Dans un décor superbe – bien que cet escalier monumental soit un peu trop présent pour les yeux du spectateur et dangereux pour les chanteurs – et de fort beaux costumes, tous signés Pet Halmen, Pierre Médecin a donc choisi de situer cette histoire dans les années 1930, époque incertaine entre toutes, pendant la montée du nazisme, époque aussi de la composition d'Arabella par Strauss. La fête se déroule donc dans un contexte sombre, menaçant, que quelques images directement inspirées des Damnés, comme des citations, viennent encore alourdir. On danse, on aime, on boit, on flirte, on joue, mais dans un univers qui s'émiette, se fragilise, devient celui de tous les dangers.
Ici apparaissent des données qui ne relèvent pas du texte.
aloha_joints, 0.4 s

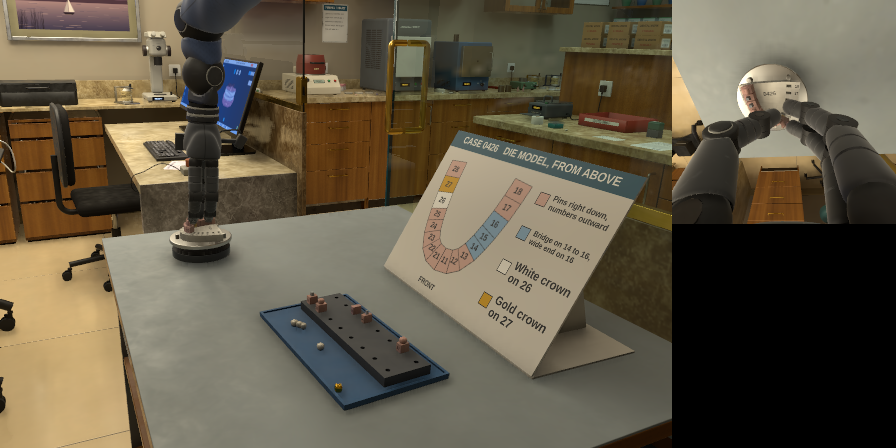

Tel un immense espoir se dressera quand même l'étrange relation amoureuse si pure et si grande entre la jeune Viennoise et le noble venu de l'Est, presque aussi mal dégrossi que le Baron Ochs du Chevalier à la rose. Et l'image finale nous les montrera partant main dans la main vers le plus heureux des destin
avec au lointain une discrète croix gammée qu'ils semblent ignorer mais qui n'annonce rien de bon. On aura compris qu'une telle approche donne une dimension très intéressante, attachante, à cette partition aussi à part dans l'oeuvre du compositeur.
Malgré l'écueil présenté par de multiples marches à escalader sans cesse, les chanteurs jouent le jeu avec conviction, la direction d‘acteurs mettant bien l'accent sur ce qui différencie caractères et comportements, passion incontrôlée de Zdenka et de Matteo, celle trop brûlante et mal maîtrisée de Mandryka, et la dignité réservée et sûre d'elle d'une Arabella que rien ne peut atteindre dans sa fierté ni sa pureté.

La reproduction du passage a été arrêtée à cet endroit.